Le juge ontarien qui a ordonné l’extradition de M. Diab a écrit que le dossier présenté devant la justice française était faible et qu’une condamnation dans le cadre d’un procès juste et équitable [semblait] peu probable.

C’est finalement ce qui est arrivé au début de 2018, lorsque les magistrats français ont décidé de libérer M. Diab, faute de preuves suffisantes contre lui.

La France n’aurait d’ailleurs pas partagé certaines informations avec le Canada au sujet d’éléments de preuves clés relativement à des empreintes digitales retrouvées sur les lieux de l’attentat.

Nouvelle position de la famille

La famille Diab n’a toutefois pas voulu commenter la poursuite. Ce plus récent développement marque un changement de cap abrupt, car elle maintenait depuis le début de la saga qu’elle ne souhaitait pas obtenir de compensation financière.
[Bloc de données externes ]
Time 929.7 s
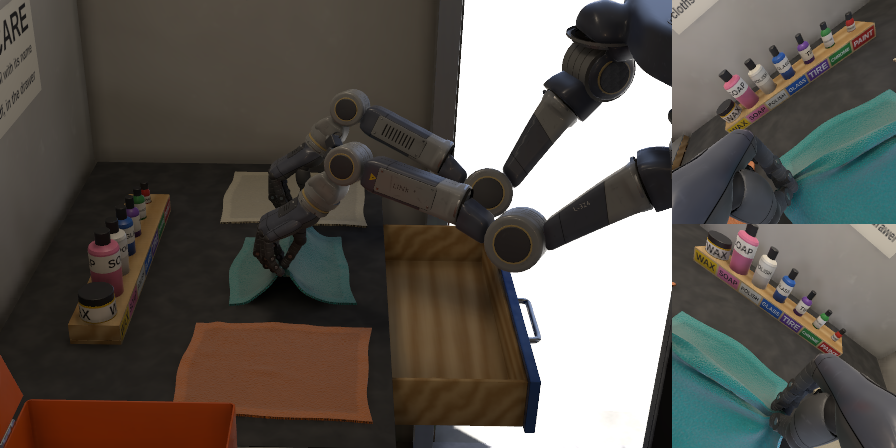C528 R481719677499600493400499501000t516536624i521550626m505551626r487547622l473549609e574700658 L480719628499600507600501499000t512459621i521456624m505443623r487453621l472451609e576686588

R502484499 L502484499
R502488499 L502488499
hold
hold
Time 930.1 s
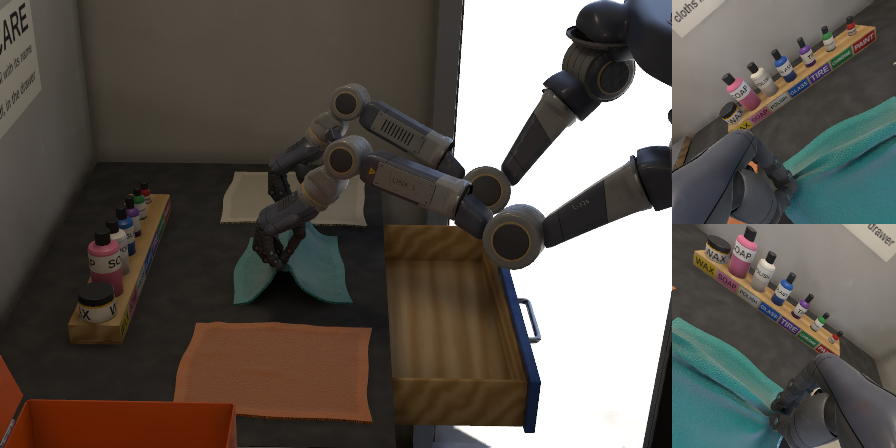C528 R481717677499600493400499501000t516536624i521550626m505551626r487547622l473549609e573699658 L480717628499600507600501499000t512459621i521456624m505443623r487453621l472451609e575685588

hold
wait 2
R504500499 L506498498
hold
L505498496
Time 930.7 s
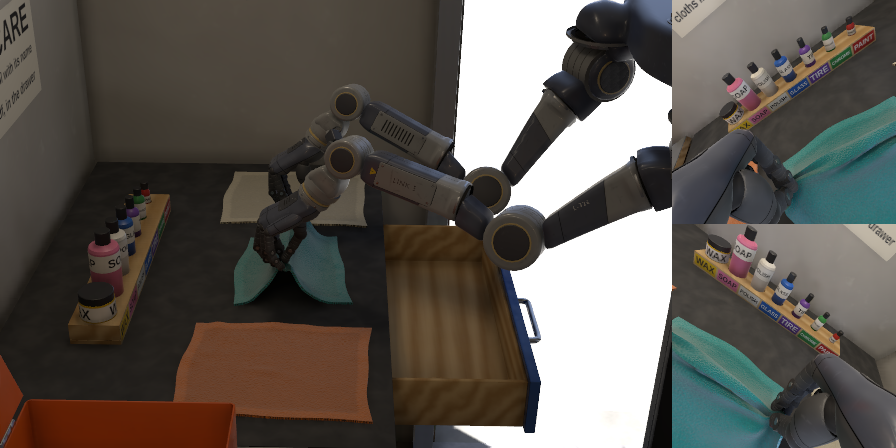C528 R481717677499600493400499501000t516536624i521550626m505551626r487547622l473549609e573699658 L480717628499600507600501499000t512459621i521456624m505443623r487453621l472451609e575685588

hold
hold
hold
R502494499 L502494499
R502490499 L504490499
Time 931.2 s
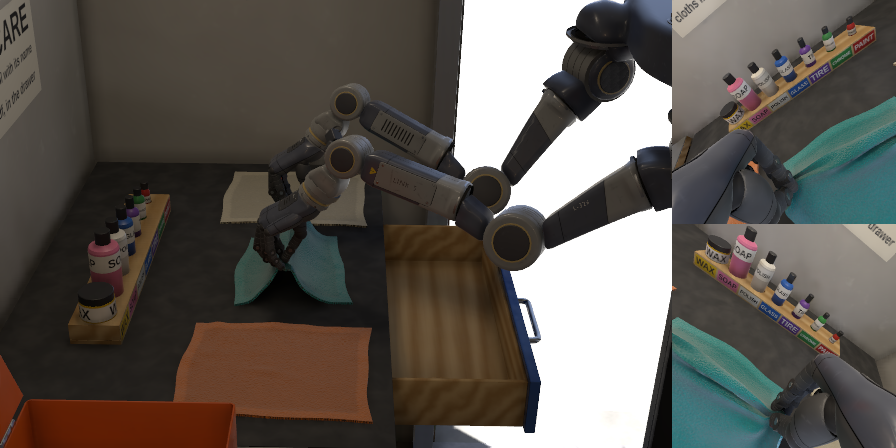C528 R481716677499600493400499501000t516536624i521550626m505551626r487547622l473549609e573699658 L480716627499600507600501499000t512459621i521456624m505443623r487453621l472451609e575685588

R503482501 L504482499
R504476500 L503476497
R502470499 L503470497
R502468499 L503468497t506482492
Sa principale revendication a toujours été la tenue d’une enquête publique menée par un juge sur le dossier de M. Diab, mais aussi sur la réforme des lois canadiennes régissant les extraditions.

Hassan Diab, sa femme et deux enfants sont assis à table.

Hassan Diab a été détenu pendant environ trois ans en France, loin des siens. Sur cette photo, il partage un repas avec sa famille (archives).

Photo : Radio-Canada / Lisa Laventure

Les choses semblent avoir basculé depuis la publication d’un rapport signé par l’ancien procureur en chef de l’Ontario, Murray Segal, en juillet dernier. Il y conclut que le ministère de la Justice n’a rien à se reprocher dans sa gestion du dossier Diab.

M. Diab a dénoncé l’exercice, soulignant que l’examen mené par M. Segal était inadéquat comparativement à une enquête pilotée par un juge ayant l’autorité de contre-interroger des témoins et d’exiger certaines preuves.

Le principal intéressé a aussi indiqué que le travail de M. Segal n’allait pas assez loin et que l’affaire s’apparentait à une opération concertée pour limiter les dégâts.

C’est un rapport partial. Son objectif n’est pas d’établir la responsabilité des parties, son but est plutôt d’absoudre le ministère de la Justice et de protéger les hauts placés du ministère, avait souligné M. Diab au moment de la publication du rapport Segal.